Some people on this trip are rich and buy things for many hundreds and even thousands of dollars. Well, you can't have all the beautiful things in the world, and I surely have more than my share already.

On the way to the next place, we passed a teahouse where the ground was littered with sunflower seed shells, which I've seen in many places.


I had to smile: Tibet has roof dogs that bark like mad, just as in Mexico!  It's to the right of the red part.


We visited a middle-class family in an older part of Lhasa. Homes that welcomed visits had the white fabric outside, which must be related to the white scarf Sunshine gave each of us as the traditional Tibetan welcome greeting, like the leis in Hawaii.


The courtyard faced west. Although it was narrow, it was warm enough to grow plants and warm up the living room through the panes of blue glass. The rest of the house was unheated.

 Look carefully at the back left of the living room in the photo above. There were two Singer treadle sewing machines, one in front of the other, although it's hard to make out the one in the back. Here are the scissors the seamstress used.


Every piece of wooden furniture – sofas and chairs – was covered with a woven rug made of yak wool.

The dining room where we were was something that made you blink. Virtually every square inch of sofas, walls, and the ceiling was covered with some sort of intensely colorful decoration.


In this picture the red and green fabric went all around the top of the room and across the center. There were two fabric pictures of the Potala Palace at the left. Below the one on the right was a covered large boom box. In the corner of the room was a covered television, topped with a DVD player. (Every electrical appliance, including the refrigerator, was covered.) Above that was a picture of two men: the previous and the current Panchen Lamas. Sunshine said it is not allowed to display a picture of the Dalai Lama. “Lama,” by the way, means “teacher,” like “rabbi.” At the other end of the room were Tibetan prayer flags.
 

Being mid-afternoon we were served snacks: bowls of candies and dried nuts and beans and baked things like breakfast cereal and even dried yak cheese, the first cheese I've seen in China. Tastes sort of like Romano cheese.


In the thermos, ubiquitous in China and Tibet, was yak butter tea, which I'd read about and was eager to taste. I loved it, sort of buttery, a bit creamy, and a little salty, to the point where I had three servings of it in this tiny cup.


It's a bit hard for me to understand how some people can make a trip like this and not want to taste things like yak butter tea. But then living in Mexico, I take probiotics every morning – who knows? Maybe they work.

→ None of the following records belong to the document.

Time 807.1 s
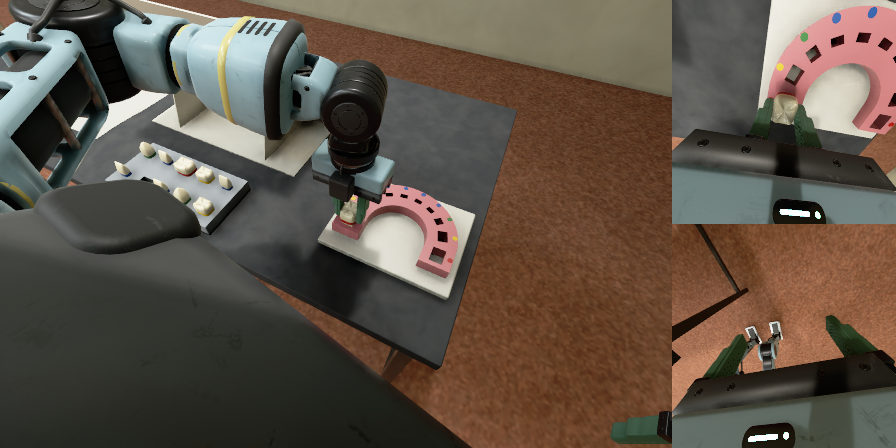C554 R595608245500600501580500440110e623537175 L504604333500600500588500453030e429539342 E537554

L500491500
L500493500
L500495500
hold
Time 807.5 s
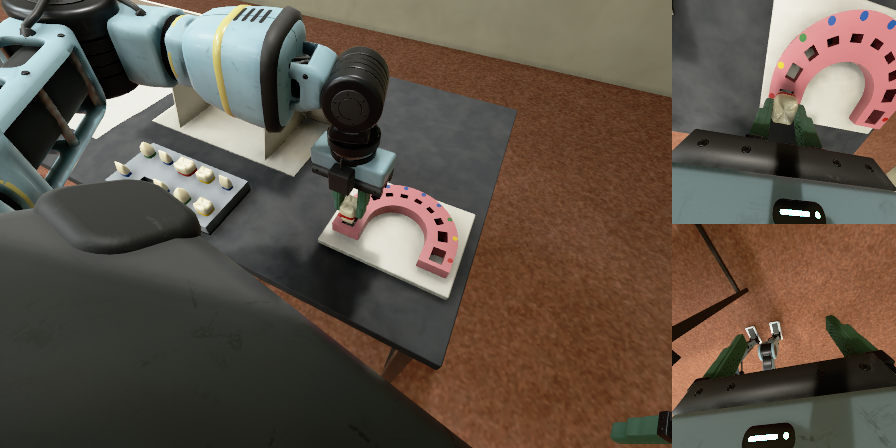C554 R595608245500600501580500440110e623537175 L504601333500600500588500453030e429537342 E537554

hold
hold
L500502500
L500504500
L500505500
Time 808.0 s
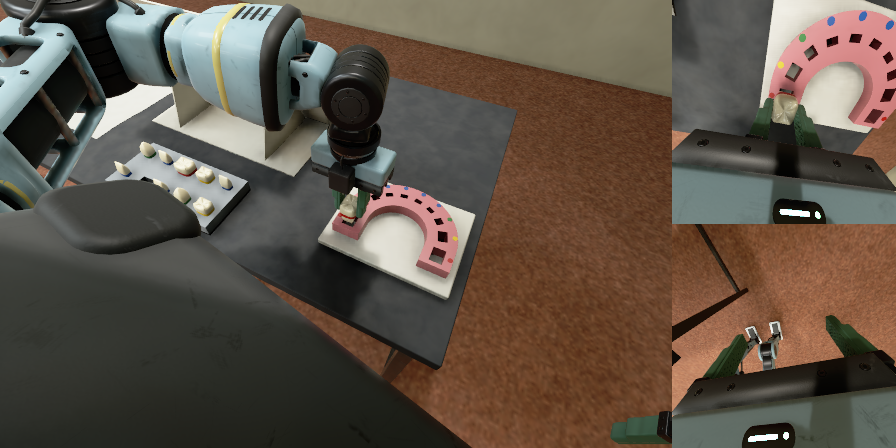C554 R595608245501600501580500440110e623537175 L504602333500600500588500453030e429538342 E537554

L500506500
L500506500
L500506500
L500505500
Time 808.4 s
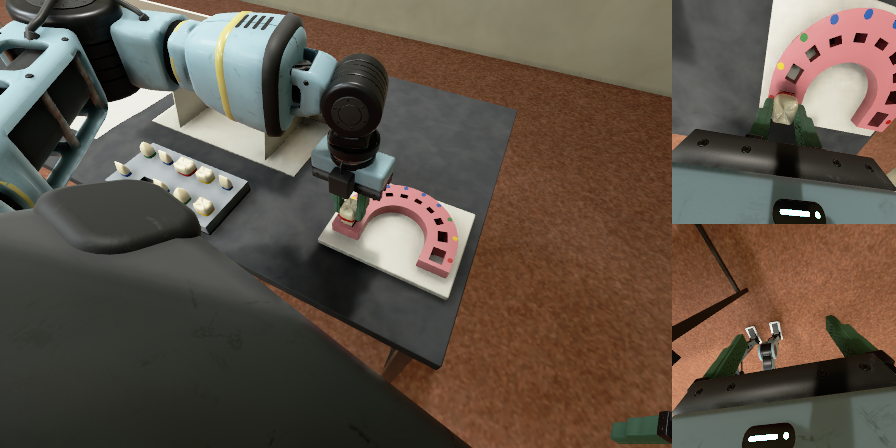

An adjoining room, one of the seven rooms I was told made up the entire home for six people, was the chapel. Most or all devout Buddhists have chapels. This was a revelation. The top of the main shrine that contained three Buddhas was decorated with a pregnant woman, obviously a fertility symbol and a marvelous illustration of the way old and new traditions blend into each other. Here are the three Buddhas below the fertility symbol:

This was another illustration of how traditions blend. This family augments its income by welcoming tour groups (and the woman also sells small woven things you can see in the picture below), and she has placed paper money from the countries of her visitors inside the Buddhas's shrine. 

Here is our hostess. I was the only one to bring her a present, a small Mexican handmade purse, so she smiled and bowed to me many times.


Leaving her house we passed a little girl: irresistible.


It is on days like this I wouldn't give up a tour for anything. A wonderful day.